Let's choose the $Ox$ axis along the east direction and $Oy$ axis along the north direction and let $\varphi$ be the angle with axis $Ox$ . Then unit vector in direction with angle $\varphi$ will have coordinates ${{\vec e}_\varphi } = (\cos \varphi ,\sin \varphi )$ . Northeas is the direction with ${\varphi _1} = \frac{\pi }{4}$ in our system, for Southeast we've got ${\varphi _2} = - \frac{\pi }{4}$ . Then we can find the displacement vector as

\vec d = {l_1}{{\vec e}_{{\varphi _1}}} + {l_2}{{\vec e}_{{\varphi _2}}}

where ${l_1}$ is the travelled distance along northeast direction and ${l_2}$ is the travelled distance along the southeast direction. The shortest distance is the absolute value of ${\vec d}$ . So let's find the vector

\vec d = 3[{\text{km}}] \cdot (\cos \frac{\pi }{4},\sin \frac{\pi }{4}) + 4[{\text{km}}](\cos ( - \frac{\pi }{4}),\sin ( - \frac{\pi }{4}))

Perform thecalculations

\vec d = 3[{\text{km}}] \cdot (\frac{1}{{\sqrt 2 }},\frac{1}{{\sqrt 2 }}) + 4[{\text{km}}](\frac{1}{{\sqrt 2 }}, - \frac{1}{{\sqrt 2 }})

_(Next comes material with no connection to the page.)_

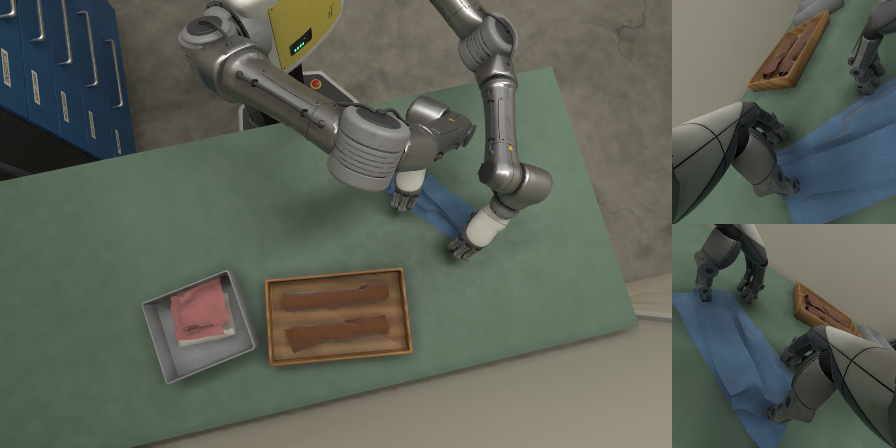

\vec d = \frac{1}{{\sqrt 2 }}(3,3)[{\text{km}}] + \frac{1}{{\sqrt 2 }}(4, - 4)[{\text{km}}] = \frac{1}{{\sqrt 2 }}(7, - 1)[{\text{km}}]

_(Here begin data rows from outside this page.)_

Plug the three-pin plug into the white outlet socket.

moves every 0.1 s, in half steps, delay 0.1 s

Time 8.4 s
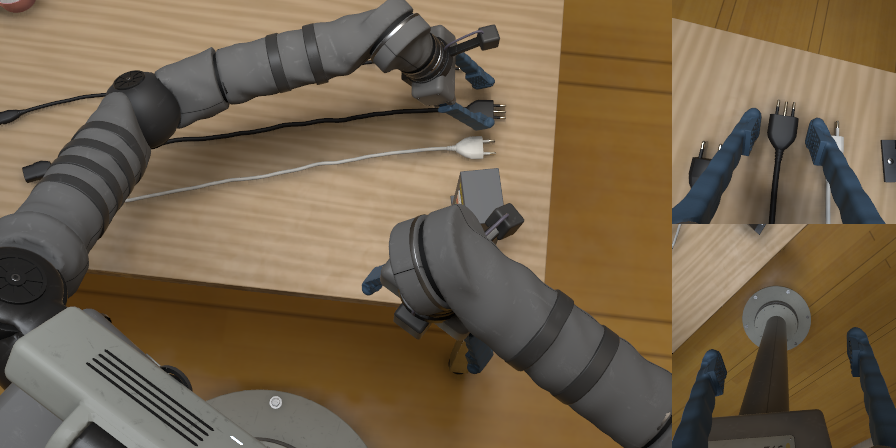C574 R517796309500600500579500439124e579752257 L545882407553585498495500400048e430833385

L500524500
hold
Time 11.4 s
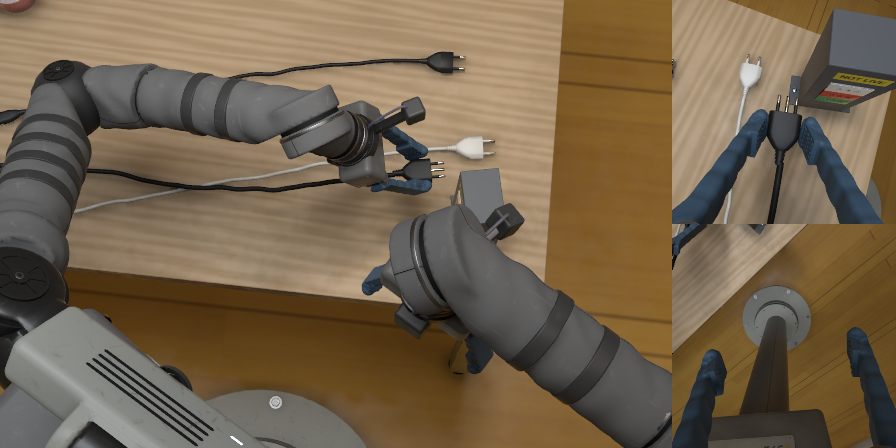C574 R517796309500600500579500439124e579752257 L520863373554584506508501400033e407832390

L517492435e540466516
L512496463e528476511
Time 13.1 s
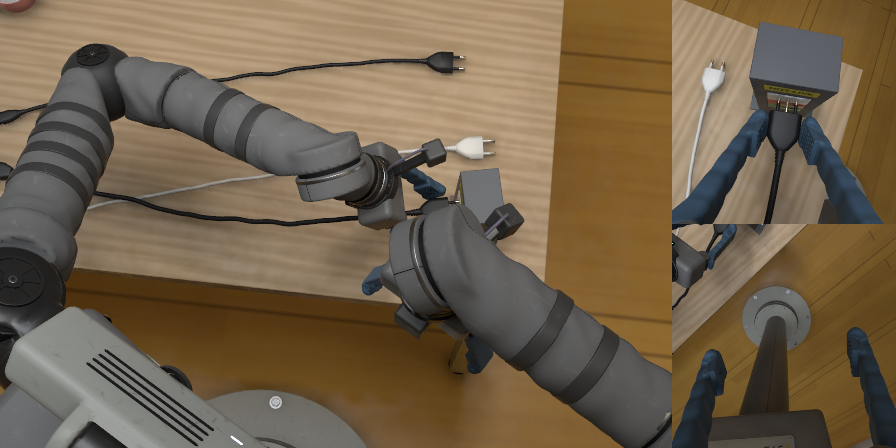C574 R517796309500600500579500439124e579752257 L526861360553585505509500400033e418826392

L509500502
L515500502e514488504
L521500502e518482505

And find the absolute value

\left| {\vec d} \right| = \frac{1}{{\sqrt 2 }}\sqrt {{7^2} + {{( - 1)}^2}} [{\text{km}}] = \frac{1}{{\sqrt 2 }}\sqrt {{7^2} + {{( - 1)}^2}} [{\text{km}}] = \frac{{5\sqrt 2 }}{{\sqrt 2 }}[{\text{km}}] = 5[{\text{km}}]

So the $\left| {\vec d} \right| = 5[{\text{km}}]$ is the answer.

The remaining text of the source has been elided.